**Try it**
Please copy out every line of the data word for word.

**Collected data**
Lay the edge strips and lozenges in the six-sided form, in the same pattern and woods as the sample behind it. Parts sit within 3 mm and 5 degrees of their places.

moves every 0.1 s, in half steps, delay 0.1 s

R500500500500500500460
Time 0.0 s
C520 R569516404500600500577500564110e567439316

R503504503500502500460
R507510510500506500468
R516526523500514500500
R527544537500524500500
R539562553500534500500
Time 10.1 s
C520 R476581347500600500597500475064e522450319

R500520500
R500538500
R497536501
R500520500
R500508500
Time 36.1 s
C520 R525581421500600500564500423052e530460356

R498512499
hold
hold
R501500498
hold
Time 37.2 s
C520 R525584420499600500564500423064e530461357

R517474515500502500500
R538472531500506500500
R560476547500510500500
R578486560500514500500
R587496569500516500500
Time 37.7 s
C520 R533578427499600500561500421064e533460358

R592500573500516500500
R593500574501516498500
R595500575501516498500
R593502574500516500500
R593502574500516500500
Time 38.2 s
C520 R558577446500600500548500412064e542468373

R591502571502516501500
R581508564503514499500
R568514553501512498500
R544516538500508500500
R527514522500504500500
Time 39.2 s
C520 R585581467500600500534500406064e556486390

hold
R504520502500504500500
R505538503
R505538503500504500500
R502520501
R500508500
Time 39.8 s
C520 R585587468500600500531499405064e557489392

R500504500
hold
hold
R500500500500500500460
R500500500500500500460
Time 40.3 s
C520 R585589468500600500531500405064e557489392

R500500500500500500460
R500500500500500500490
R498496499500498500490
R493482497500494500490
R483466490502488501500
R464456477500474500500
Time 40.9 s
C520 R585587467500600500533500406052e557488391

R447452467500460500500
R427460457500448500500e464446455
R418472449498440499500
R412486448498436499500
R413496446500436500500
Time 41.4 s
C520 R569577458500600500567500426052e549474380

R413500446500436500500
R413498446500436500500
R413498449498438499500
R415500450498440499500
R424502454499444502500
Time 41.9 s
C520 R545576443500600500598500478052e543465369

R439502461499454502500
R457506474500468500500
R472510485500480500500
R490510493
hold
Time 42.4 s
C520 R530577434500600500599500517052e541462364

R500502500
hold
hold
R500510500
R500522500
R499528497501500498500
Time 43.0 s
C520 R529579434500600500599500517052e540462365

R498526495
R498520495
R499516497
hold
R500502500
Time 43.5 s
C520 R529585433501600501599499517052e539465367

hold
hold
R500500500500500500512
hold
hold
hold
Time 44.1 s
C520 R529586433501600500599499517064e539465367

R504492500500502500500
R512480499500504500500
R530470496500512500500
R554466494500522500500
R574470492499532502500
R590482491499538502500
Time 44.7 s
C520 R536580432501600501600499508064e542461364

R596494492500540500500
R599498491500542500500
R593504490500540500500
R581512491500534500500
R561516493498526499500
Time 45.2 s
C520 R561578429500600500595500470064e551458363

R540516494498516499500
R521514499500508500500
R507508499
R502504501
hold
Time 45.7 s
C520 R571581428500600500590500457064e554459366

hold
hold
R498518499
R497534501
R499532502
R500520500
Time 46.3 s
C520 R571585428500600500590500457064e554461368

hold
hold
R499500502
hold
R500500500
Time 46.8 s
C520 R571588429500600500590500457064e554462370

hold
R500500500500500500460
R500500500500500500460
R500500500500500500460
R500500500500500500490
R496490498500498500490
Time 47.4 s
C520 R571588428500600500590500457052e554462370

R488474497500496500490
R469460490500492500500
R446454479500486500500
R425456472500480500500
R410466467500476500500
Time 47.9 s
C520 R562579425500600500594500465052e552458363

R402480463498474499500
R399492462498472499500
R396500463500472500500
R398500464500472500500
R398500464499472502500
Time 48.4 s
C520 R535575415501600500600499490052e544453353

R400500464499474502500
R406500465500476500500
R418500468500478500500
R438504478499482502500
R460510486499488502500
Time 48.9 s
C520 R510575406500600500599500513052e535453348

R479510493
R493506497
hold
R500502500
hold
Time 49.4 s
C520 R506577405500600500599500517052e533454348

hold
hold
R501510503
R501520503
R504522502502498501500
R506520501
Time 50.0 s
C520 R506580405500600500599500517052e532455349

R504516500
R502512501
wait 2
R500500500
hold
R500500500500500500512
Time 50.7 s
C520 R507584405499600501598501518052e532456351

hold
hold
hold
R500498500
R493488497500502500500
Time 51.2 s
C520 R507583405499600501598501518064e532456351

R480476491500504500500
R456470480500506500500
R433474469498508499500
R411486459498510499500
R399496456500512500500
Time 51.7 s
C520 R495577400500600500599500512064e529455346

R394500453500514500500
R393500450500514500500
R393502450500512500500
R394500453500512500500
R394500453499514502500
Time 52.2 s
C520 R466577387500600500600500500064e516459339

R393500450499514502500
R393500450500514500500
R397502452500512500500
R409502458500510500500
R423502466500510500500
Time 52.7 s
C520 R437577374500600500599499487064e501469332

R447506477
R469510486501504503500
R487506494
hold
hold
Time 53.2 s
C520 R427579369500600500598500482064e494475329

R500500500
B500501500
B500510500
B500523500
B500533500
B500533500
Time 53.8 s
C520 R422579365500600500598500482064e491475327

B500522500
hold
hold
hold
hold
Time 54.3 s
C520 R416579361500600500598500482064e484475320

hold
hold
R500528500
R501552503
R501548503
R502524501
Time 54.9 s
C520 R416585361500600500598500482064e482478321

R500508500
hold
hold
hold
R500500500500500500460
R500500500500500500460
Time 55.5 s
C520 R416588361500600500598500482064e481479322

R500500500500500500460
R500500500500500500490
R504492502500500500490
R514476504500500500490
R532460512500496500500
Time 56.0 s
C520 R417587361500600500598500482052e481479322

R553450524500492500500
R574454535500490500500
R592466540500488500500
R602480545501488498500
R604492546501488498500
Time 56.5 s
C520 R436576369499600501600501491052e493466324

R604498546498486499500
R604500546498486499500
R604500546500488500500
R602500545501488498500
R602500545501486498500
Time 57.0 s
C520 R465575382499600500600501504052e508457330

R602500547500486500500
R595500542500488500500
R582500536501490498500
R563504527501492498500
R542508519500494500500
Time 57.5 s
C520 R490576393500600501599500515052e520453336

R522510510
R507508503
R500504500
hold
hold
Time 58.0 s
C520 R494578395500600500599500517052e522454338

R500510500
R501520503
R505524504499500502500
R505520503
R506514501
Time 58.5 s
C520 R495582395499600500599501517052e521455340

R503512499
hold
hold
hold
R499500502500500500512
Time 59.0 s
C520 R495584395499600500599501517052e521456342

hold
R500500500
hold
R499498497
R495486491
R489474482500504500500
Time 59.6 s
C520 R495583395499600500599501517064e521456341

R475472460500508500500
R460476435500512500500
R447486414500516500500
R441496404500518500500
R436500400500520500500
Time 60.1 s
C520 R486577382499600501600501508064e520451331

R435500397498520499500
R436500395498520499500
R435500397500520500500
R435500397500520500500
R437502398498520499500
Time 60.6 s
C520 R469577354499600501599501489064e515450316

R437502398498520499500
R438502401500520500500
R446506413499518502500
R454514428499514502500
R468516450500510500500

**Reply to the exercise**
Lay the edge strips and lozenges in the six-sided form, in the same pattern and woods as the sample behind it. Parts sit within 3 mm and 5 degrees of their places.

moves every 0.1 s, in half steps, delay 0.1 s

R500500500500500500460
Time 0.0 s
C520 R569516404500600500577500564110e567439316

R503504503500502500460
R507510510500506500468
R516526523500514500500
R527544537500524500500
R539562553500534500500
Time 10.1 s
C520 R476581347500600500597500475064e522450319

R500520500
R500538500
R497536501
R500520500
R500508500
Time 36.1 s
C520 R525581421500600500564500423052e530460356

R498512499
hold
hold
R501500498
hold
Time 37.2 s
C520 R525584420499600500564500423064e530461357

R517474515500502500500
R538472531500506500500
R560476547500510500500
R578486560500514500500
R587496569500516500500
Time 37.7 s
C520 R533578427499600500561500421064e533460358

R592500573500516500500
R593500574501516498500
R595500575501516498500
R593502574500516500500
R593502574500516500500
Time 38.2 s
C520 R558577446500600500548500412064e542468373

R591502571502516501500
R581508564503514499500
R568514553501512498500
R544516538500508500500
R527514522500504500500
Time 39.2 s
C520 R585581467500600500534500406064e556486390

hold
R504520502500504500500
R505538503
R505538503500504500500
R502520501
R500508500
Time 39.8 s
C520 R585587468500600500531499405064e557489392

R500504500
hold
hold
R500500500500500500460
R500500500500500500460
Time 40.3 s
C520 R585589468500600500531500405064e557489392

R500500500500500500460
R500500500500500500490
R498496499500498500490
R493482497500494500490
R483466490502488501500
R464456477500474500500
Time 40.9 s
C520 R585587467500600500533500406052e557488391

R447452467500460500500
R427460457500448500500e464446455
R418472449498440499500
R412486448498436499500
R413496446500436500500
Time 41.4 s
C520 R569577458500600500567500426052e549474380

R413500446500436500500
R413498446500436500500
R413498449498438499500
R415500450498440499500
R424502454499444502500
Time 41.9 s
C520 R545576443500600500598500478052e543465369

R439502461499454502500
R457506474500468500500
R472510485500480500500
R490510493
hold
Time 42.4 s
C520 R530577434500600500599500517052e541462364

R500502500
hold
hold
R500510500
R500522500
R499528497501500498500
Time 43.0 s
C520 R529579434500600500599500517052e540462365

R498526495
R498520495
R499516497
hold
R500502500
Time 43.5 s
C520 R529585433501600501599499517052e539465367

hold
hold
R500500500500500500512
hold
hold
hold
Time 44.1 s
C520 R529586433501600500599499517064e539465367

R504492500500502500500
R512480499500504500500
R530470496500512500500
R554466494500522500500
R574470492499532502500
R590482491499538502500
Time 44.7 s
C520 R536580432501600501600499508064e542461364

R596494492500540500500
R599498491500542500500
R593504490500540500500
R581512491500534500500
R561516493498526499500
Time 45.2 s
C520 R561578429500600500595500470064e551458363

R540516494498516499500
R521514499500508500500
R507508499
R502504501
hold
Time 45.7 s
C520 R571581428500600500590500457064e554459366

hold
hold
R498518499
R497534501
R499532502
R500520500
Time 46.3 s
C520 R571585428500600500590500457064e554461368

hold
hold
R499500502
hold
R500500500
Time 46.8 s
C520 R571588429500600500590500457064e554462370

hold
R500500500500500500460
R500500500500500500460
R500500500500500500460
R500500500500500500490
R496490498500498500490
Time 47.4 s
C520 R571588428500600500590500457052e554462370

R488474497500496500490
R469460490500492500500
R446454479500486500500
R425456472500480500500
R410466467500476500500
Time 47.9 s
C520 R562579425500600500594500465052e552458363

R402480463498474499500
R399492462498472499500
R396500463500472500500
R398500464500472500500
R398500464499472502500
Time 48.4 s
C520 R535575415501600500600499490052e544453353

R400500464499474502500
R406500465500476500500
R418500468500478500500
R438504478499482502500
R460510486499488502500
Time 48.9 s
C520 R510575406500600500599500513052e535453348

R479510493
R493506497
hold
R500502500
hold
Time 49.4 s
C520 R506577405500600500599500517052e533454348

hold
hold
R501510503
R501520503
R504522502502498501500
R506520501
Time 50.0 s
C520 R506580405500600500599500517052e532455349

R504516500
R502512501
wait 2
R500500500
hold
R500500500500500500512
Time 50.7 s
C520 R507584405499600501598501518052e532456351

hold
hold
hold
R500498500
R493488497500502500500
Time 51.2 s
C520 R507583405499600501598501518064e532456351

R480476491500504500500
R456470480500506500500
R433474469498508499500
R411486459498510499500
R399496456500512500500
Time 51.7 s
C520 R495577400500600500599500512064e529455346

R394500453500514500500
R393500450500514500500
R393502450500512500500
R394500453500512500500
R394500453499514502500
Time 52.2 s
C520 R466577387500600500600500500064e516459339

R393500450499514502500
R393500450500514500500
R397502452500512500500
R409502458500510500500
R423502466500510500500
Time 52.7 s
C520 R437577374500600500599499487064e501469332

R447506477
R469510486501504503500
R487506494
hold
hold
Time 53.2 s
C520 R427579369500600500598500482064e494475329

R500500500
B500501500
B500510500
B500523500
B500533500
B500533500
Time 53.8 s
C520 R422579365500600500598500482064e491475327

B500522500
hold
hold
hold
hold
Time 54.3 s
C520 R416579361500600500598500482064e484475320

hold
hold
R500528500
R501552503
R501548503
R502524501
Time 54.9 s
C520 R416585361500600500598500482064e482478321

R500508500
hold
hold
hold
R500500500500500500460
R500500500500500500460
Time 55.5 s
C520 R416588361500600500598500482064e481479322

R500500500500500500460
R500500500500500500490
R504492502500500500490
R514476504500500500490
R532460512500496500500
Time 56.0 s
C520 R417587361500600500598500482052e481479322

R553450524500492500500
R574454535500490500500
R592466540500488500500
R602480545501488498500
R604492546501488498500
Time 56.5 s
C520 R436576369499600501600501491052e493466324

R604498546498486499500
R604500546498486499500
R604500546500488500500
R602500545501488498500
R602500545501486498500
Time 57.0 s
C520 R465575382499600500600501504052e508457330

R602500547500486500500
R595500542500488500500
R582500536501490498500
R563504527501492498500
R542508519500494500500
Time 57.5 s
C520 R490576393500600501599500515052e520453336

R522510510
R507508503
R500504500
hold
hold
Time 58.0 s
C520 R494578395500600500599500517052e522454338

R500510500
R501520503
R505524504499500502500
R505520503
R506514501
Time 58.5 s
C520 R495582395499600500599501517052e521455340

R503512499
hold
hold
hold
R499500502500500500512
Time 59.0 s
C520 R495584395499600500599501517052e521456342

hold
R500500500
hold
R499498497
R495486491
R489474482500504500500
Time 59.6 s
C520 R495583395499600500599501517064e521456341

R475472460500508500500
R460476435500512500500
R447486414500516500500
R441496404500518500500
R436500400500520500500
Time 60.1 s
C520 R486577382499600501600501508064e520451331

R435500397498520499500
R436500395498520499500
R435500397500520500500
R435500397500520500500
R437502398498520499500
Time 60.6 s
C520 R469577354499600501599501489064e515450316

R437502398498520499500
R438502401500520500500
R446506413499518502500
R454514428499514502500
R468516450500510500500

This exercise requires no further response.